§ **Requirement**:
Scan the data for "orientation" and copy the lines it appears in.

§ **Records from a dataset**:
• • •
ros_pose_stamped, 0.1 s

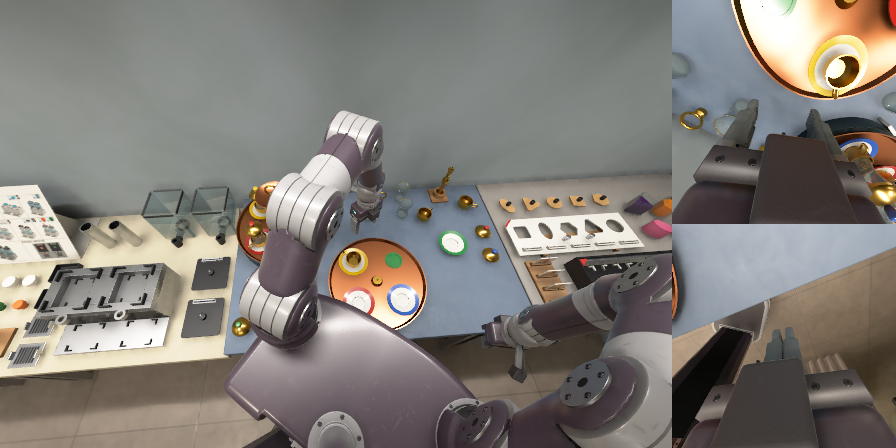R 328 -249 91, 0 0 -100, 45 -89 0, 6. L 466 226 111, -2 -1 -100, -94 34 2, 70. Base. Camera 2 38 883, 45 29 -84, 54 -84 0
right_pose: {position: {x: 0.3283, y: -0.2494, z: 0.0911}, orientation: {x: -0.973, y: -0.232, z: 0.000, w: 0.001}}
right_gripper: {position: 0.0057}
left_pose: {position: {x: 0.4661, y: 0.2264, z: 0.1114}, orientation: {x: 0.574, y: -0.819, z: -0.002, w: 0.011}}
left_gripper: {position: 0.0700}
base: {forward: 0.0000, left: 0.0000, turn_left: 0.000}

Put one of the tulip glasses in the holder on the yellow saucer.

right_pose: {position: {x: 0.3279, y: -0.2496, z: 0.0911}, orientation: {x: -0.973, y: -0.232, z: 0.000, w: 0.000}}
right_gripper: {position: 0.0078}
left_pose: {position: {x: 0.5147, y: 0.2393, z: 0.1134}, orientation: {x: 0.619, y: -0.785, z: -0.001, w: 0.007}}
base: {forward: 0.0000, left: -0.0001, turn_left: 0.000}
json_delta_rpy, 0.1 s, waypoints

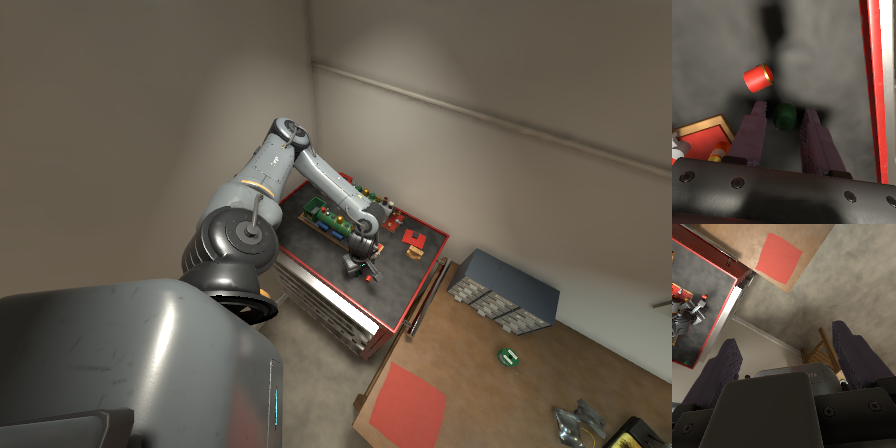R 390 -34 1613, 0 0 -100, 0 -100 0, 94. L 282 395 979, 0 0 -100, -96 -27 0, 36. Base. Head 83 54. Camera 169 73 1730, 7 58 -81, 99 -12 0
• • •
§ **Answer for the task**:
right_pose: {position: {x: 0.3283, y: -0.2494, z: 0.0911}, orientation: {x: -0.973, y: -0.232, z: 0.000, w: 0.001}}
left_pose: {position: {x: 0.4661, y: 0.2264, z: 0.1114}, orientation: {x: 0.574, y: -0.819, z: -0.002, w: 0.011}}
right_pose: {position: {x: 0.3279, y: -0.2496, z: 0.0911}, orientation: {x: -0.973, y: -0.232, z: 0.000, w: 0.000}}
left_pose: {position: {x: 0.5147, y: 0.2393, z: 0.1134}, orientation: {x: 0.619, y: -0.785, z: -0.001, w: 0.007}}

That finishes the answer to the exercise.